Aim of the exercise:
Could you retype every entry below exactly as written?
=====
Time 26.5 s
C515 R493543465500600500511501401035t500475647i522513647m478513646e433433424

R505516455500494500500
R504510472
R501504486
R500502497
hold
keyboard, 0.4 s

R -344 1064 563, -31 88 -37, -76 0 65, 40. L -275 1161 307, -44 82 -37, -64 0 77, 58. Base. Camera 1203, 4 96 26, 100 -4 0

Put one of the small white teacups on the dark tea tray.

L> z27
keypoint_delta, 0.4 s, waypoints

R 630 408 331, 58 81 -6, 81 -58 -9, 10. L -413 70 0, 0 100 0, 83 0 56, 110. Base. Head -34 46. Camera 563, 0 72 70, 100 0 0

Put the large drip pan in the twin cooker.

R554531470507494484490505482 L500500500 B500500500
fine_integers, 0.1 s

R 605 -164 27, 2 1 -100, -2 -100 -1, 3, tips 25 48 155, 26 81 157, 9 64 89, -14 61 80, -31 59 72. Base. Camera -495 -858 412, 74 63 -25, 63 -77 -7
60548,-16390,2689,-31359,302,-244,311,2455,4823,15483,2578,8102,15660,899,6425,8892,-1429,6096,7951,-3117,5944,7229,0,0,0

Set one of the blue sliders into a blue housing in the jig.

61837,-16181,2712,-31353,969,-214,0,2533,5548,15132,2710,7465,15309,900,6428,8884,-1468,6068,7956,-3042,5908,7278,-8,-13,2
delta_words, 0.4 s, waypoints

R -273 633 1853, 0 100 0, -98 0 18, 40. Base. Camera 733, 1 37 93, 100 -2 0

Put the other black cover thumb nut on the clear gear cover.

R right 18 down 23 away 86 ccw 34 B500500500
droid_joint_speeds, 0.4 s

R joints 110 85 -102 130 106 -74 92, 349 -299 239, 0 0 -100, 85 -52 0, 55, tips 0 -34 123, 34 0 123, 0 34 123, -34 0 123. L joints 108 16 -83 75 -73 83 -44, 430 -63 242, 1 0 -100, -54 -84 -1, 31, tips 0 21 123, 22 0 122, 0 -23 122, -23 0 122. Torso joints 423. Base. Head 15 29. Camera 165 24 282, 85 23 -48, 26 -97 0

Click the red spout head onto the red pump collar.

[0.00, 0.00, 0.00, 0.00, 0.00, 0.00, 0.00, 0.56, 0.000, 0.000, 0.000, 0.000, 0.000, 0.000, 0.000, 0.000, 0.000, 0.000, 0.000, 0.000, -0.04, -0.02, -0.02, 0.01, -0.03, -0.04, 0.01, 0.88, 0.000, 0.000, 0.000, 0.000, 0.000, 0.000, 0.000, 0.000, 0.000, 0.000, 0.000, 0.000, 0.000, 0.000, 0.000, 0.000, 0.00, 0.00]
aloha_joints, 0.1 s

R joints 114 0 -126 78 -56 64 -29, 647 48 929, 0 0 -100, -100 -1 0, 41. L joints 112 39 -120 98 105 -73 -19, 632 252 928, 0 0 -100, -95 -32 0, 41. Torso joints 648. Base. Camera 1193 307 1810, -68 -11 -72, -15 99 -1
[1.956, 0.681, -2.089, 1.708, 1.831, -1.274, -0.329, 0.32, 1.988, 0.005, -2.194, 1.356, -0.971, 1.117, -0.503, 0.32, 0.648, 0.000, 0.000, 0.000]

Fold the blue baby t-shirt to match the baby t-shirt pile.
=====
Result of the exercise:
Time 26.5 s
C515 R493543465500600500511501401035t500475647i522513647m478513646e433433424

R505516455500494500500
R504510472
R501504486
R500502497
hold
keyboard, 0.4 s

R -344 1064 563, -31 88 -37, -76 0 65, 40. L -275 1161 307, -44 82 -37, -64 0 77, 58. Base. Camera 1203, 4 96 26, 100 -4 0

Put one of the small white teacups on the dark tea tray.

L> z27
keypoint_delta, 0.4 s, waypoints

R 630 408 331, 58 81 -6, 81 -58 -9, 10. L -413 70 0, 0 100 0, 83 0 56, 110. Base. Head -34 46. Camera 563, 0 72 70, 100 0 0

Put the large drip pan in the twin cooker.

R554531470507494484490505482 L500500500 B500500500
fine_integers, 0.1 s

R 605 -164 27, 2 1 -100, -2 -100 -1, 3, tips 25 48 155, 26 81 157, 9 64 89, -14 61 80, -31 59 72. Base. Camera -495 -858 412, 74 63 -25, 63 -77 -7
60548,-16390,2689,-31359,302,-244,311,2455,4823,15483,2578,8102,15660,899,6425,8892,-1429,6096,7951,-3117,5944,7229,0,0,0

Set one of the blue sliders into a blue housing in the jig.

61837,-16181,2712,-31353,969,-214,0,2533,5548,15132,2710,7465,15309,900,6428,8884,-1468,6068,7956,-3042,5908,7278,-8,-13,2
delta_words, 0.4 s, waypoints

R -273 633 1853, 0 100 0, -98 0 18, 40. Base. Camera 733, 1 37 93, 100 -2 0

Put the other black cover thumb nut on the clear gear cover.

R right 18 down 23 away 86 ccw 34 B500500500
droid_joint_speeds, 0.4 s

R joints 110 85 -102 130 106 -74 92, 349 -299 239, 0 0 -100, 85 -52 0, 55, tips 0 -34 123, 34 0 123, 0 34 123, -34 0 123. L joints 108 16 -83 75 -73 83 -44, 430 -63 242, 1 0 -100, -54 -84 -1, 31, tips 0 21 123, 22 0 122, 0 -23 122, -23 0 122. Torso joints 423. Base. Head 15 29. Camera 165 24 282, 85 23 -48, 26 -97 0

Click the red spout head onto the red pump collar.

[0.00, 0.00, 0.00, 0.00, 0.00, 0.00, 0.00, 0.56, 0.000, 0.000, 0.000, 0.000, 0.000, 0.000, 0.000, 0.000, 0.000, 0.000, 0.000, 0.000, -0.04, -0.02, -0.02, 0.01, -0.03, -0.04, 0.01, 0.88, 0.000, 0.000, 0.000, 0.000, 0.000, 0.000, 0.000, 0.000, 0.000, 0.000, 0.000, 0.000, 0.000, 0.000, 0.000, 0.000, 0.00, 0.00]
aloha_joints, 0.1 s

R joints 114 0 -126 78 -56 64 -29, 647 48 929, 0 0 -100, -100 -1 0, 41. L joints 112 39 -120 98 105 -73 -19, 632 252 928, 0 0 -100, -95 -32 0, 41. Torso joints 648. Base. Camera 1193 307 1810, -68 -11 -72, -15 99 -1
[1.956, 0.681, -2.089, 1.708, 1.831, -1.274, -0.329, 0.32, 1.988, 0.005, -2.194, 1.356, -0.971, 1.117, -0.503, 0.32, 0.648, 0.000, 0.000, 0.000]

Fold the blue baby t-shirt to match the baby t-shirt pile.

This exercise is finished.